33. イライサ「行かないで」
私たちは沢を渡り、そのまま岸に沿って流れを下った。
王子を支えるデレクの代わりにルシエットが灯りを持ち、私が藪をかき分けて道無き道を進んだ。何度も足を滑らせてまた転びそうになったけど、その度にルシエットに支えられ、ほとんど抱き合うような格好でなんとか歩き続けた。
「ダンスのお相手をしてるみたいですね。森の中だと私の方がリード役みたいです」
こんな時に軽口を言って微笑むルシエットの明るさが心強い。彼女の持つ灯火は心許ない足下だけでなく、今にも不安に呑み込まれてしまいそうな私の心の中まで照らしてくれているみたいだった。
川幅が徐々に広くなり、下る斜面が緩やかになってきた。所々に人が歩いたような小径の跡も見つかり、もうすぐ森を抜けられそうな希望が見えてきた時だった。
「王子!」
デレクの声に振り返ると、彼の腕の中に王子の体が力無く倒れ込んだところだった。
「王子様!!」
ゆっくりと地面に横たえられた体にルシエットがすがりつく。王子の目は開いたままだけど、意識は朦朧としているようだった。
「傷が開いて……出血が酷くなってます!もうこれ以上歩くのは無理です!」
「どこか隠れられる場所を探して、少し王子を休ませましょう。もう人里が近いはずです。私が先に行って誰か助けを呼んできます」
デレクは近くにあった大きな木の根の下の洞穴に王子を運んで寝かせると、「すぐに戻ります!」と言い残して暗闇の中に駆け出していった。
残された私たちは、震えが止まらない王子の体を少しでも温めようと両側から寄り添い、必死で呼びかけ続けた。
「もう大丈夫です王子様!すぐに助けが来ますから!」
「国境付近にはワシリウスの警備隊の拠点がいくつもあるはずです。
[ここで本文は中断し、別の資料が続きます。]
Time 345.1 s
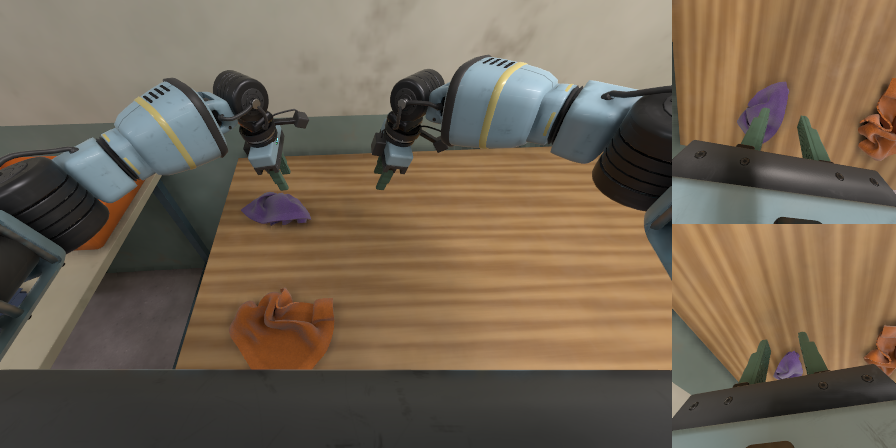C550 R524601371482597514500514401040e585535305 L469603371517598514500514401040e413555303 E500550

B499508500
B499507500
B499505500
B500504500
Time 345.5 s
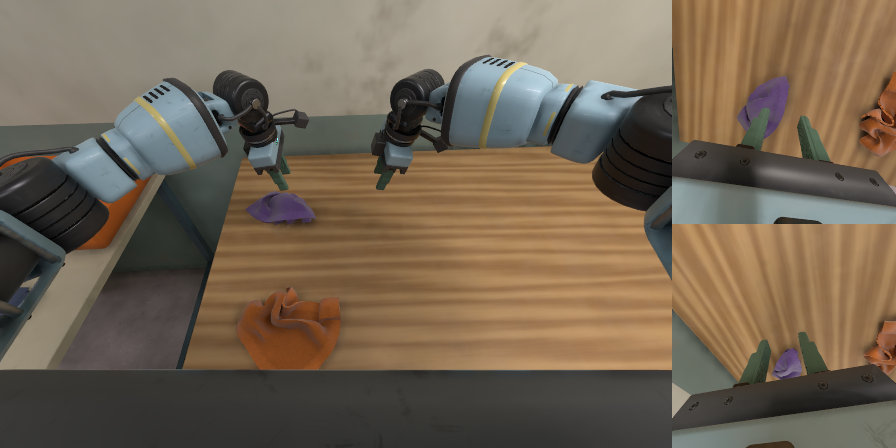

彼らはすぐに動いてくれるはず……」
祈るような気持ちで励ます言葉を探す。王子の目は私もルシエットも見ていない。このまま目が閉じられてしまったら、もう二度と開くことはないのではないかと怖くて、同じようなことを何度も何度も語りかけた。
しかし一向に助けが来ないまま、隠れている洞穴の外ではとうとう空が薄っすら明るくなり始めた。王子の目は閉じられ、か細い呼吸だけが辛うじてまだ命があることを知らせてくれていた。私たちはただ身を寄せ合い、手を握り合って助けを待つことしかできない。
するとやがて、洞穴のすぐ近くの茂みがガサガサと揺れ、数人の人の話し声が聞こえてきた。
「おい、こっちにも足跡があるぞ!足を引きずってて血の痕もある。間違いない、ベルディアの連中だ!」
待ち望んだ救援ではなく敵兵たちの声だった。何人いるのだろう?すぐその辺りを探し回っている。夜明けも近い今、足跡を追われたらこの洞穴が見つかるのは時間の問題だ。私たち二人ではどうすることもできない。
絶望的な状況に青ざめながらルシエットを見ると、彼女は横たわった王子の体に木の葉を被せて隠そうとしていた。そんなものは焼け石に水だ。音を立てると見つかってしまう可能性が高い。
「ルシエット、無駄よ。もう息を殺して神に祈るしか……」
声を顰めて止めようとした私にニコッと微笑んで、ルシエットは囁いた。
「大丈夫です。あたしができるだけ遠くまであの人たちを引き付けて逃げますから、その間にイライサ様はここを離れて助けを呼んできてください」
「無理よ!逃げられるはずないわ!」
声を抑えながら必死で引き止めようとする。ルシエットを案じているのか、ここに取り残されるのが怖いのか、おそらく両方の不安と恐怖が私にのしかかる。でもルシエットの顔に迷いは無かった。
どうしてだろう?これほど絶望的な状況の中で、どうしてそんなに強くいられるんだろう?私には無理だ。何もできない。できるはずがない。
無力感に支配された私の心の中を見透かすように、ルシエットは微笑んだまま私の目をじっと覗き込んだ。
「大丈夫。イライサ様はあたしなんかよりずっと強いお方です。これからもずっと王子様を守れるのはイライサ様だけなんです」
「お願いルシエット、行かないで……お願い!」
意識の無い王子の上にそっと顔を寄せて口づけると、その顔の上に最後の木の葉を被せて、ルシエットはこちらを振り返った。